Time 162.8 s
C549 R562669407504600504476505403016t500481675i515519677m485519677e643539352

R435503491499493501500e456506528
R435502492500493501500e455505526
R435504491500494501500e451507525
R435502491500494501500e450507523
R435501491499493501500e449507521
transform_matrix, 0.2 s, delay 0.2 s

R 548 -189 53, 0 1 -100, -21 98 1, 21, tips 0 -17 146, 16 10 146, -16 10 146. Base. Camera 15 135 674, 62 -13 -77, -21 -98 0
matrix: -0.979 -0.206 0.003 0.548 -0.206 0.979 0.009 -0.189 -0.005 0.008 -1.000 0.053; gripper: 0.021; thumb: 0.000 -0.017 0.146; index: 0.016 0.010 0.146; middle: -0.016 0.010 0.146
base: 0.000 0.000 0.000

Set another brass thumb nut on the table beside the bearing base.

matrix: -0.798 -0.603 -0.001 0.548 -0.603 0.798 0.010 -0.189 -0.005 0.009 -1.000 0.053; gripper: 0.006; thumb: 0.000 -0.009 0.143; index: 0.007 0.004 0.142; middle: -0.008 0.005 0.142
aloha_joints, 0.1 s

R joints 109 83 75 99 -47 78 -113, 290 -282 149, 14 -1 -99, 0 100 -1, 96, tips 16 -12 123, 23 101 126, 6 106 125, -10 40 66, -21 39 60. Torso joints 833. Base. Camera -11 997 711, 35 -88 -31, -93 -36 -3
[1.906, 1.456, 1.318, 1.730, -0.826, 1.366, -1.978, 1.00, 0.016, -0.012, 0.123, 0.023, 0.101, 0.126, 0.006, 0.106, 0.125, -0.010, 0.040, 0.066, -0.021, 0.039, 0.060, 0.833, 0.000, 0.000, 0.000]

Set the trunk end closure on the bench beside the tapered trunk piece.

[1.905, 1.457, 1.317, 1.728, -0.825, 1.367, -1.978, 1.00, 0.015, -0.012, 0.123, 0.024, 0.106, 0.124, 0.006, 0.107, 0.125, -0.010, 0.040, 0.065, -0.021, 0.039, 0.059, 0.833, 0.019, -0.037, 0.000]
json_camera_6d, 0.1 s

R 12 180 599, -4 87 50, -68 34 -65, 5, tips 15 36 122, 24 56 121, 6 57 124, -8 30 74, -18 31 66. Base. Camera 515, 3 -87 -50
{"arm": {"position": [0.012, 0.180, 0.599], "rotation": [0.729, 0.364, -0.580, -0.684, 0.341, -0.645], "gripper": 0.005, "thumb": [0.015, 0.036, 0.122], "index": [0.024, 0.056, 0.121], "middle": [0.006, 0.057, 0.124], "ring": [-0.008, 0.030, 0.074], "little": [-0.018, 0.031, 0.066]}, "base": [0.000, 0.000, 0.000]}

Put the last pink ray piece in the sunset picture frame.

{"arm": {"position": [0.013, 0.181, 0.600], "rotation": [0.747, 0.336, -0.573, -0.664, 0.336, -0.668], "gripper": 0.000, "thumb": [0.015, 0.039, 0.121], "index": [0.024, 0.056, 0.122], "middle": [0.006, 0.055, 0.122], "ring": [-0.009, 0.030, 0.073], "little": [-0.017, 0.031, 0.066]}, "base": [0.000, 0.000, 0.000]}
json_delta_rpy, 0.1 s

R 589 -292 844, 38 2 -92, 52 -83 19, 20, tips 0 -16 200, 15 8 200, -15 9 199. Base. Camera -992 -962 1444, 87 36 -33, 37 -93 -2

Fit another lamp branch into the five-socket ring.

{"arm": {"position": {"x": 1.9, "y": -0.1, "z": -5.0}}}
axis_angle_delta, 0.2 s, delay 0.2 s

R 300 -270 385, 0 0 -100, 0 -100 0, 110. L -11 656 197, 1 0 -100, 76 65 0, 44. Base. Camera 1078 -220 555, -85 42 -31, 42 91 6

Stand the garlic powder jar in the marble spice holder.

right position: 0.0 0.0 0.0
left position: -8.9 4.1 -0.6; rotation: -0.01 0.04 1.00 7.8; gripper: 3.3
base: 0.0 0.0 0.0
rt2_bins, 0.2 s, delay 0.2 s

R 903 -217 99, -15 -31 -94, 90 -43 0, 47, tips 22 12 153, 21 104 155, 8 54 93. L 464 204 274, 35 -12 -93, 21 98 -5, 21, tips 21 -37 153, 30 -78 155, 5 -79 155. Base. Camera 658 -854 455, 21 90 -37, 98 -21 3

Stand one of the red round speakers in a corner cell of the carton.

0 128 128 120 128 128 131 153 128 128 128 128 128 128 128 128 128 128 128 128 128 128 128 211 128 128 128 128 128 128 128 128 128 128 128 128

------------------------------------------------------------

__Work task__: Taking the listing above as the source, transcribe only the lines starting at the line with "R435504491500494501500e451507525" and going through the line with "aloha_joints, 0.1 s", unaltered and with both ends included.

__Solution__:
R435504491500494501500e451507525
R435502491500494501500e450507523
R435501491499493501500e449507521
transform_matrix, 0.2 s, delay 0.2 s

R 548 -189 53, 0 1 -100, -21 98 1, 21, tips 0 -17 146, 16 10 146, -16 10 146. Base. Camera 15 135 674, 62 -13 -77, -21 -98 0
matrix: -0.979 -0.206 0.003 0.548 -0.206 0.979 0.009 -0.189 -0.005 0.008 -1.000 0.053; gripper: 0.021; thumb: 0.000 -0.017 0.146; index: 0.016 0.010 0.146; middle: -0.016 0.010 0.146
base: 0.000 0.000 0.000

Set another brass thumb nut on the table beside the bearing base.

matrix: -0.798 -0.603 -0.001 0.548 -0.603 0.798 0.010 -0.189 -0.005 0.009 -1.000 0.053; gripper: 0.006; thumb: 0.000 -0.009 0.143; index: 0.007 0.004 0.142; middle: -0.008 0.005 0.142
aloha_joints, 0.1 s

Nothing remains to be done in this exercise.